Direk Limmathurotsakul received his medical degree from Chulalongkorn University, Thailand. He completed his master’s degree in medical statistics from the London School of Hygiene & Tropical Medicine and Ph.D. in life and biomolecular sciences from Open University, UK. He is the Head of Microbiology at Mahidol-Oxford Tropical Medicine Research Unit, Mahidol University. Antimicrobial resistance is also one of Direk’s main research areas. By integrating routinely collected data from a range of databases, he estimated that around 19,000 excess deaths are caused by multidrug-resistant bacteria in Thailand each year. From 2014 to 2016, he led a large epidemiological study to determine the causes of community-acquired sepsis in Thailand, Vietnam, and Indonesia. He also visited the microbiology laboratories of all 13 study sites. He showed that the underuse of bacterial cultures is a critical issue in low- and middle-income countries, which may lead to an underestimation and underreporting of the incidence of antimicrobial-resistant infections.

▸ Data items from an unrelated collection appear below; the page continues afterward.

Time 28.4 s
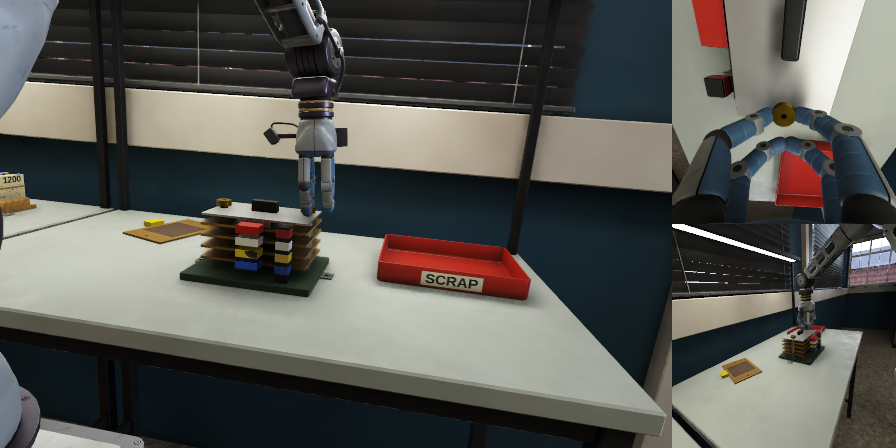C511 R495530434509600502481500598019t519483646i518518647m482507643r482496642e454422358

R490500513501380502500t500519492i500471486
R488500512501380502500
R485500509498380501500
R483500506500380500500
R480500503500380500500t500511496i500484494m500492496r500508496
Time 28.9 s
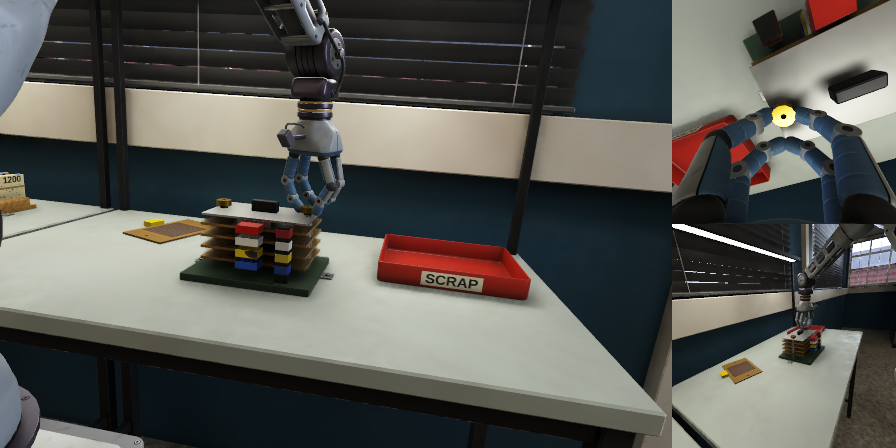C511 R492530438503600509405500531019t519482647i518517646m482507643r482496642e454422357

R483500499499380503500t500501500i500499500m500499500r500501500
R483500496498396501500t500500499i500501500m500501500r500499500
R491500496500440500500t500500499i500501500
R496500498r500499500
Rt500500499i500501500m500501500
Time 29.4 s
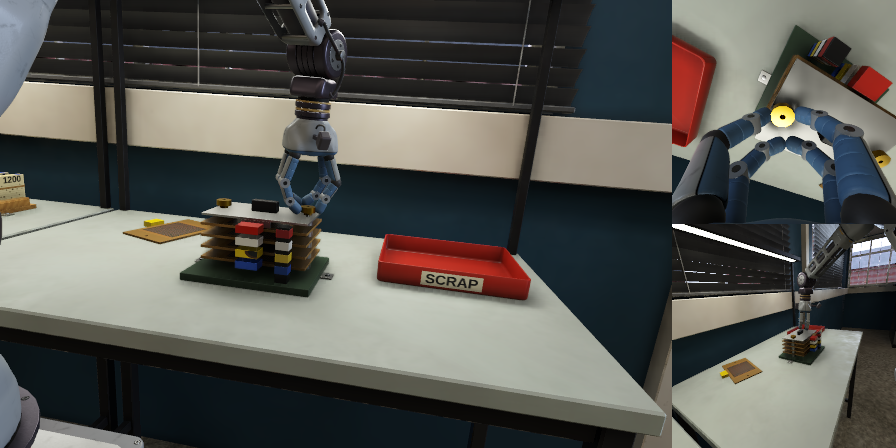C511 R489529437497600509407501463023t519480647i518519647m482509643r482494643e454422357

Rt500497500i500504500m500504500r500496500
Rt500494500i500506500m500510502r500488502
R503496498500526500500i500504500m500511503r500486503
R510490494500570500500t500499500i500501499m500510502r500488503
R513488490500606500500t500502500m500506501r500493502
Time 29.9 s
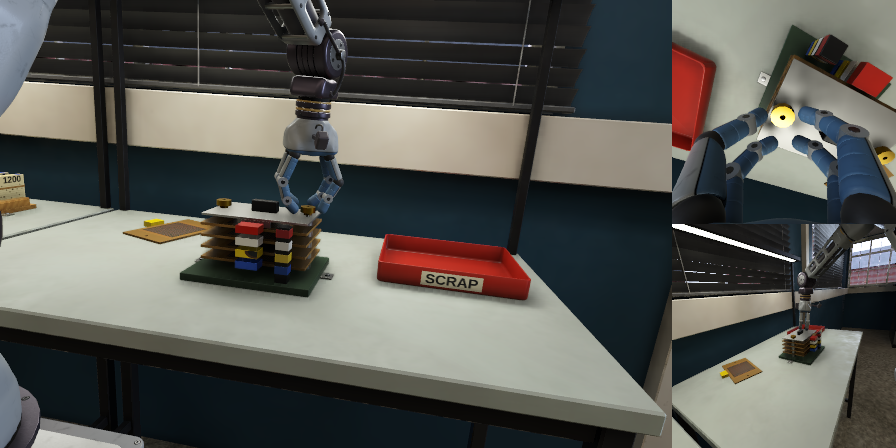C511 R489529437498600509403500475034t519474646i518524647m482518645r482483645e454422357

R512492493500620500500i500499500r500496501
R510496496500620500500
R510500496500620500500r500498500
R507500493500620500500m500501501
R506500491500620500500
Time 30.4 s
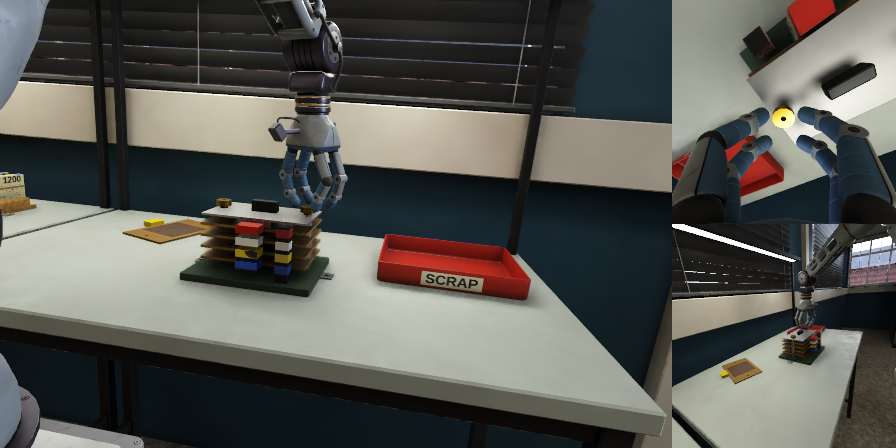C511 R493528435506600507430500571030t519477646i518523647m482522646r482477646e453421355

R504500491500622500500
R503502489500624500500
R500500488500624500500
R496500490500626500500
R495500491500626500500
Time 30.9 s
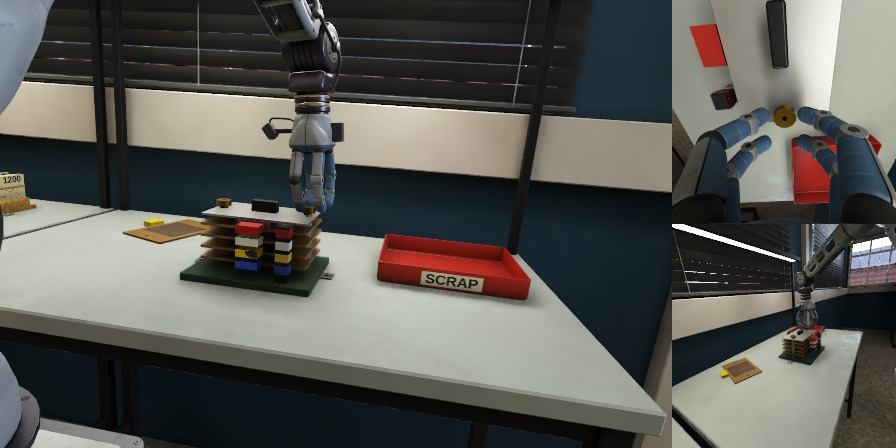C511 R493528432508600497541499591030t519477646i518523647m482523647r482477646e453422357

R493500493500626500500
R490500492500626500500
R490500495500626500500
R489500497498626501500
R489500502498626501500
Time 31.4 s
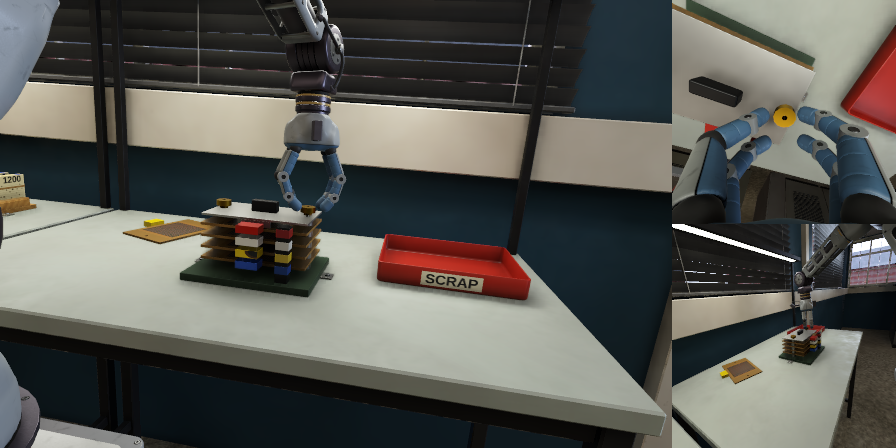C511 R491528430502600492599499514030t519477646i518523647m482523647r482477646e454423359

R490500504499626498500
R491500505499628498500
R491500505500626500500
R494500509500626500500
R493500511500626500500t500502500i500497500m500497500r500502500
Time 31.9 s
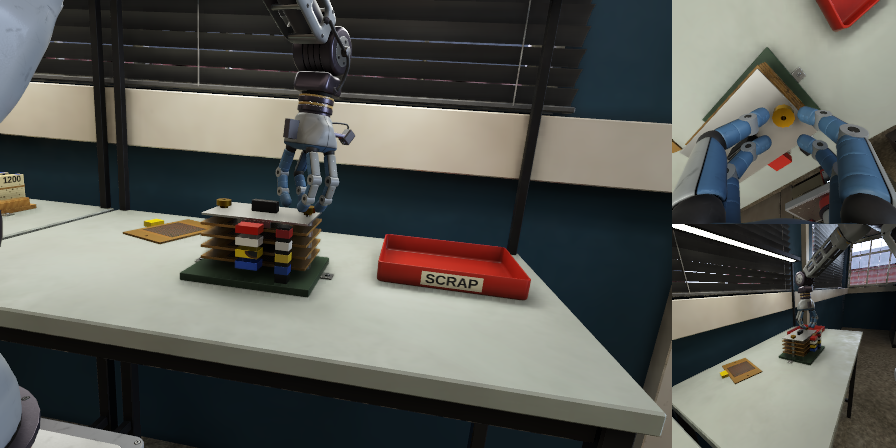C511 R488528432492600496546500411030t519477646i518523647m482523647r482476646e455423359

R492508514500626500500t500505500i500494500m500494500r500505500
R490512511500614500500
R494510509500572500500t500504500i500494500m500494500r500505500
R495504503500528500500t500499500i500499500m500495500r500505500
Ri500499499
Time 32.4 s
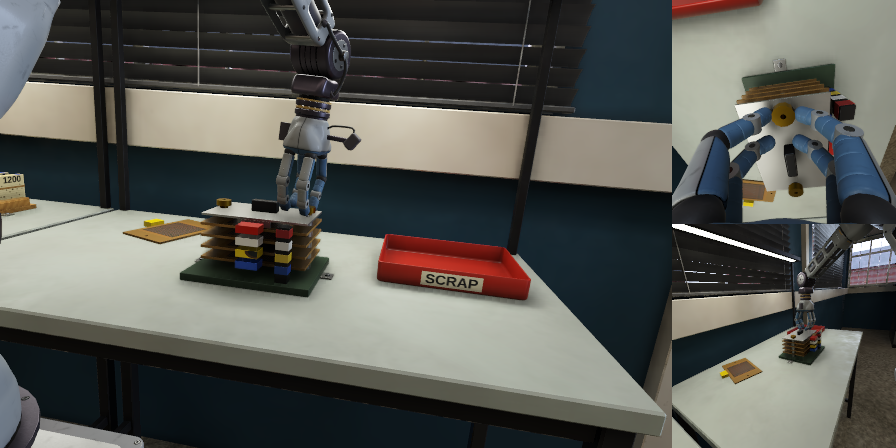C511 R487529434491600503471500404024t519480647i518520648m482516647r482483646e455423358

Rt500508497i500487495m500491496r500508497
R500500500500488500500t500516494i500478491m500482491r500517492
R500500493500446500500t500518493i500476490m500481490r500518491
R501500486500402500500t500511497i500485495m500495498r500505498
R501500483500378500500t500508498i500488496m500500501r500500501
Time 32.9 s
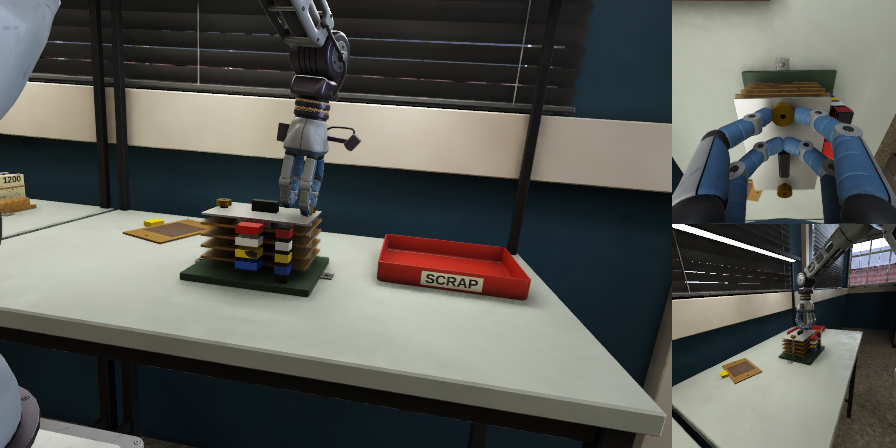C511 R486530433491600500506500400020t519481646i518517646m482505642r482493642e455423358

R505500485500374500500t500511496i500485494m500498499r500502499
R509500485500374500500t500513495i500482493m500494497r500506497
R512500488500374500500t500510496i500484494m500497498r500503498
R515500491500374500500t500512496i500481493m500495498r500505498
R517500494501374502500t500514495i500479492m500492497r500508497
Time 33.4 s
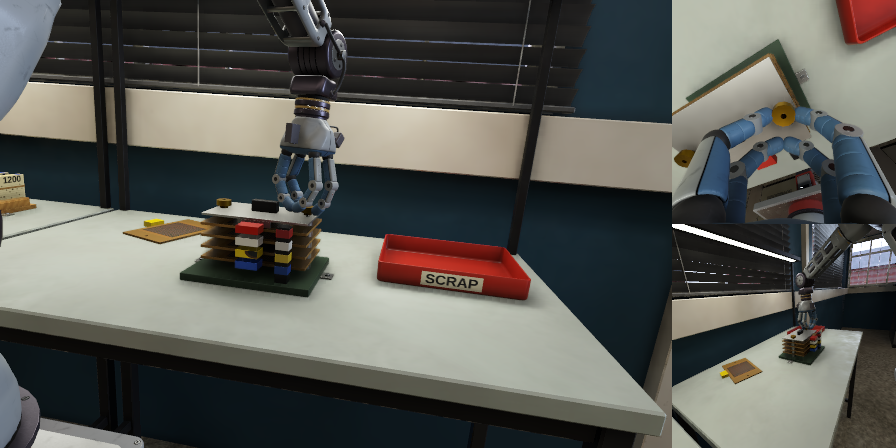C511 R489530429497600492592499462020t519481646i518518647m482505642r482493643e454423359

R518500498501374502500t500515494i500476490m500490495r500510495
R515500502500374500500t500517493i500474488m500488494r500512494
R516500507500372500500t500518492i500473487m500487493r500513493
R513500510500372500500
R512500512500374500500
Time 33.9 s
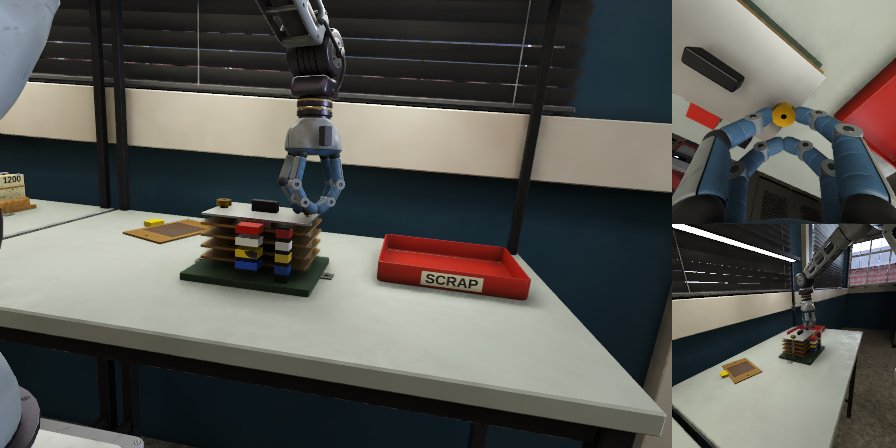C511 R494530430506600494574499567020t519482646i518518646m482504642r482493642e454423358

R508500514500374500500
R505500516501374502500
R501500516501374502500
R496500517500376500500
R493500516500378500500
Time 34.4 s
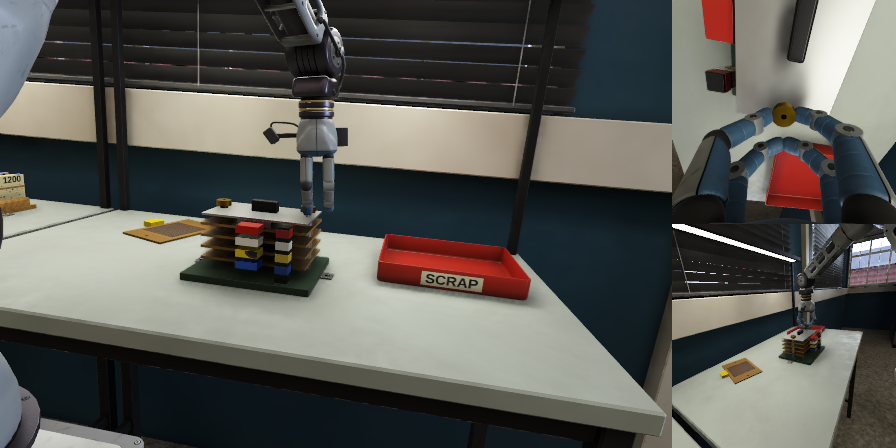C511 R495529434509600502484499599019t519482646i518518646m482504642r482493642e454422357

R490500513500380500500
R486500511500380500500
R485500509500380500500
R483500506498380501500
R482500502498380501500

H. Rogier van Doorn is a clinical microbiologist from the Netherlands (University of Amsterdam). He moved to Vietnam in 2007, where he first headed the Emerging Infections group and led research programs on influenza and hand, foot, and mouth disease at the Oxford University Clinical Research Unit (OUCRU) in Ho Chi Minh City. In 2015, he became the director of the OUCRU unit in Hanoi, which leads multidisciplinary research on antimicrobial resistance, which includes the entire spectrum from laboratory diagnostics, clinical and community intervention trials, public engagement, and implementation research to policy influencing with the responsible ministries. He was the principal investigator of the Fleming Fund Vietnam pilot grant and helped establish a surveillance network for antimicrobial resistance of 16 hospitals that was given national status by the Ministry of Health Viet Nam and a reference laboratory for antimicrobial resistance at the National Hospital of Tropical Diseases.